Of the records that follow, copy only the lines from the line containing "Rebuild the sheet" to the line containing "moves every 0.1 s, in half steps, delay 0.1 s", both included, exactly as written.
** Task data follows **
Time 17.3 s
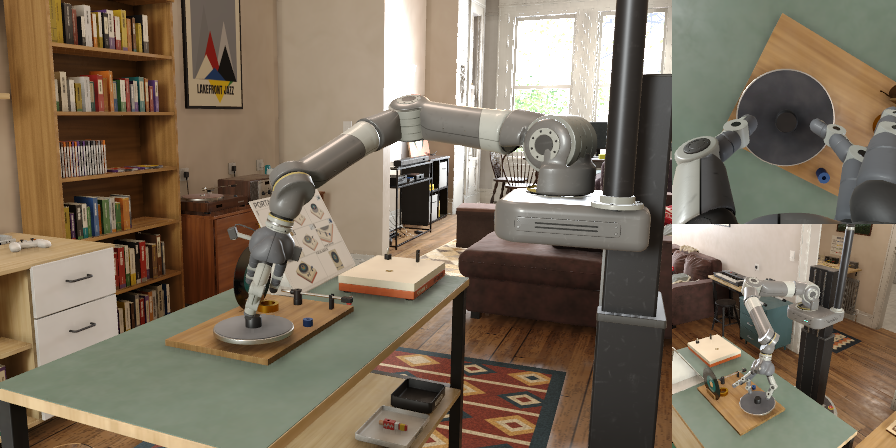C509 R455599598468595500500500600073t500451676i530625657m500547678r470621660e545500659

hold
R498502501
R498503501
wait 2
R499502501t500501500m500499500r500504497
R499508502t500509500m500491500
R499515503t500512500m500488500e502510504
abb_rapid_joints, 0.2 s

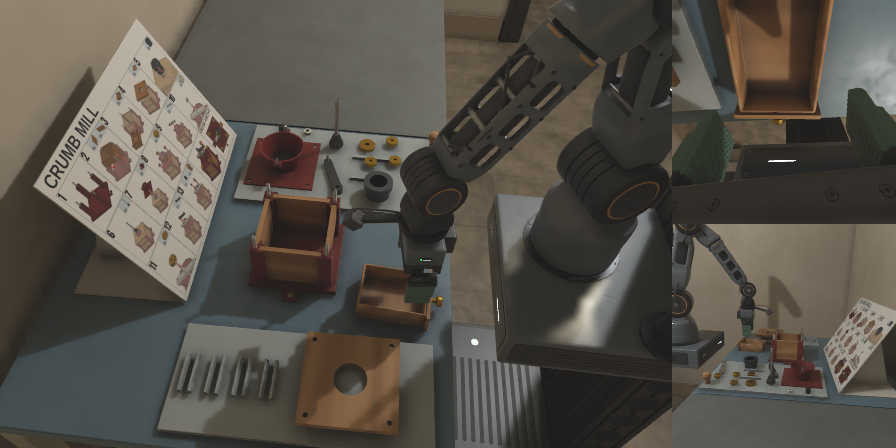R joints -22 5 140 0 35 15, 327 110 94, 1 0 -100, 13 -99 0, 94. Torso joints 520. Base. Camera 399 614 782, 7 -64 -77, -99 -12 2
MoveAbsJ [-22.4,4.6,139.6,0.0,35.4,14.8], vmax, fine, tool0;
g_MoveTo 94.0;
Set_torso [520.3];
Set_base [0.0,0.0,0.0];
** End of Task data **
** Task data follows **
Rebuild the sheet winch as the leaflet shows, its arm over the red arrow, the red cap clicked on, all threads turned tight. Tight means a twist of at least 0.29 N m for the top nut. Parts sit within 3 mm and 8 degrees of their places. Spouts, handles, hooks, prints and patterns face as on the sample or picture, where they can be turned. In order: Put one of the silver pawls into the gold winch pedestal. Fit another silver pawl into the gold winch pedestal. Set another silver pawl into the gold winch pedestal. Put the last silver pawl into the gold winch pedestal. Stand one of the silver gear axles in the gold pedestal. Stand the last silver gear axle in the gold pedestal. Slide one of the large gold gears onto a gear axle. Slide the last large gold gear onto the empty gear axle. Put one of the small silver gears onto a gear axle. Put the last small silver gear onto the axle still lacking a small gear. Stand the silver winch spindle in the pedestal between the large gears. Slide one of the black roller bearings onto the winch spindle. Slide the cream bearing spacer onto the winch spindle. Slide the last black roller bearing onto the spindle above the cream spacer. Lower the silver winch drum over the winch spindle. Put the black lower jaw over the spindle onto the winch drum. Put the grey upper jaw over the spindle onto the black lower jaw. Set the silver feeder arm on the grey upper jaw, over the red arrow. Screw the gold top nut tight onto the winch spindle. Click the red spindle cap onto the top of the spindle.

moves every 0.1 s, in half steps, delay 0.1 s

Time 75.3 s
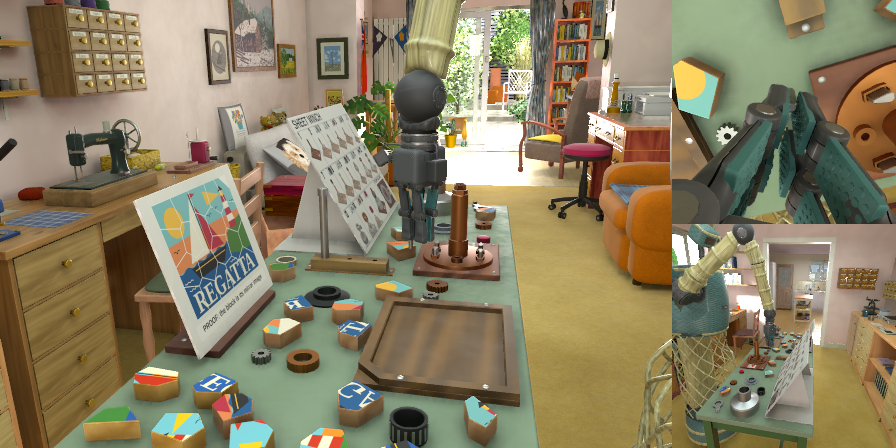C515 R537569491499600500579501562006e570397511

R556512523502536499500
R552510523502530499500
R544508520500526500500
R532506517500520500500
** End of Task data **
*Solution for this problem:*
Rebuild the sheet winch as the leaflet shows, its arm over the red arrow, the red cap clicked on, all threads turned tight. Tight means a twist of at least 0.29 N m for the top nut. Parts sit within 3 mm and 8 degrees of their places. Spouts, handles, hooks, prints and patterns face as on the sample or picture, where they can be turned. In order: Put one of the silver pawls into the gold winch pedestal. Fit another silver pawl into the gold winch pedestal. Set another silver pawl into the gold winch pedestal. Put the last silver pawl into the gold winch pedestal. Stand one of the silver gear axles in the gold pedestal. Stand the last silver gear axle in the gold pedestal. Slide one of the large gold gears onto a gear axle. Slide the last large gold gear onto the empty gear axle. Put one of the small silver gears onto a gear axle. Put the last small silver gear onto the axle still lacking a small gear. Stand the silver winch spindle in the pedestal between the large gears. Slide one of the black roller bearings onto the winch spindle. Slide the cream bearing spacer onto the winch spindle. Slide the last black roller bearing onto the spindle above the cream spacer. Lower the silver winch drum over the winch spindle. Put the black lower jaw over the spindle onto the winch drum. Put the grey upper jaw over the spindle onto the black lower jaw. Set the silver feeder arm on the grey upper jaw, over the red arrow. Screw the gold top nut tight onto the winch spindle. Click the red spindle cap onto the top of the spindle.

moves every 0.1 s, in half steps, delay 0.1 s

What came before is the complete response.